I received my training in Social Anthropology at Oxford University. After teaching for twenty years at University College London, I joined the Manchester department in September 1996, and served as its Head from 1997 to 2001. I have also taught in Mexican universities.

In April 2005 I was elected Chair of the Association of Social Anthropologists of the UK and Commonwealth, to serve for a term of four years. In 2009 I was elected a Vice-President of the International Union of Anthropological and Ethnological Sciences at its 16th Congress in Kunming, China, with responsibility for organising the 17th IUAES World Congress, which was hosted by Manchester University in August 2013.

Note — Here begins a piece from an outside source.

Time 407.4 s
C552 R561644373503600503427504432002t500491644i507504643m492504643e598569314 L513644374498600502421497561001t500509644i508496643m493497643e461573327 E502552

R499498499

I was elected a member of the UK Academy of Social Sciences in 2000 and a Fellow of the British Academy in 2010. 

Research interests

Although I have also published widely on broader theoretical and comparative themes, especially in political anthropology, my regional specialization is on Latin American societies and cultures. I have carried out extensive personal ethnographic research in Mexico and Brazil, on urban and rural poverty, international migration, comparative political systems, social movements, and the politics of human and indigenous rights and securitization. I have also done historical research using archival sources. I am continuing to be active in research and writing as an emeritus professor.

In 2012 Duke University Press published an edited book based on an inter-disciplinary and international project on Rethinking Histories of Resistance in Brazil and Mexico, funded by AHRC, and carried out with Patience Schell, then a colleague at Manchester, and a distinguished group of researchers from Brazil, Mexico, the UK and the USA.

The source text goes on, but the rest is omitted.